Blog
Yet preventative medicine can be a hard sell. People have lost their fear of diseases they don’t see anymore. Many people are unable to recall a time when measles and chicken pox were rampant, when millions died from tuberculosis, when lives were struck down by polio. Ironically, they remain happily content under the dome of security afforded to them by immunisation– even as they neglect to follow through with vaccination or indeed, object to it.
Immunisation was one of the primary areas of focus during my Presidency of the AMA (WA). I was thankful that WA Minister for Health Dr Kim Hames understood the concerns of the AMA and during my term as President, the Association collaborated with the Department of Health to help lift immunisation rates in the State. The WA Immunisation Strategy Implementation Steering Committee, of which I was a part in my capacity as President, worked hard and has made some progress. Yet the road ahead is long and winding.
WA’s vaccination rates are deplorable. The most recent statistics from the Australian Childhood Immunisation Register demonstrate that WA still has a long way to go before it can reach that elusive rate of 95 per cent, which is necessary to generate ‘herd immunity’. Our State remains below the national percentage rates in all three categories – children aged 12-15 months, 24-27 months; and 60-63 months. In fact, in the last two categories, WA is the worst performing state at 91.5 per cent and 90.3 per cent respectively.
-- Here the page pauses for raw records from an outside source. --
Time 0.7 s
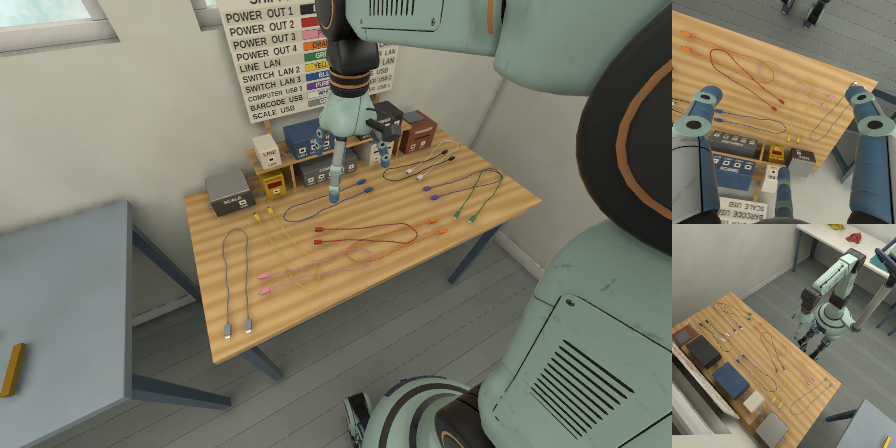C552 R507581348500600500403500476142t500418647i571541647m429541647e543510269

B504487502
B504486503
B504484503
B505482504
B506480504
As a GP, I feel disappointed. I feel accountable. And following the Federal Government’s announcement about its proposed GP Co-Payment policy, I now feel a mixture of anger and frustration.
Without doubt, the health benefits of vaccination are huge. So too are the economic benefits. If we could vaccinate everyone in this State, we would save hundreds of millions of dollars in lost time. And yet the Federal Government is pushing its $7 line.
There has been, and will be, plenty of debate about the Co-payment – who gets what, why and how; will access to care be affected; and who will protect the vulnerable in the community.
Allow me though, to interject – if the government does not quarantine immunisation services from the proposed Co-payment, it will run the risk of negatively impacting vaccination rates. That’s a risk we cannot take – anything that threatens the already fragile state of immunisation in this country is a retrograde move.
Around the country, vaccinations are predominately bulk billed as there is almost universal acceptance of our need to improve immunisation rates. It’s unfortunate enough that the community, in its quest to stay healthy, has to take on the Anti-Vaccination brigade as well as the lazy, time-poor, careless parent; now there’s the added impediment of cost!
My medical colleagues will agree with me when I say that immunisation must be excluded from any GP Co-Payment. It is fundamental to the health of our community going forward.
I will take it a step further. Vaccinations should be quarantined across the board, and for all age groups. Influenza and travel vaccinations must also not come under its radar.
As a famed epidemiologist, Dr William Foege said, “Vaccines are the tugboats of preventive health.” Yet in this case, if immunisation is not isolated from the proposed Co-payment policy, long-term outreach efforts to boost flagging vaccination rates in this country will lose major momentum.
Dr Richard Choong is a general practitioner and a former AMA (WA) President.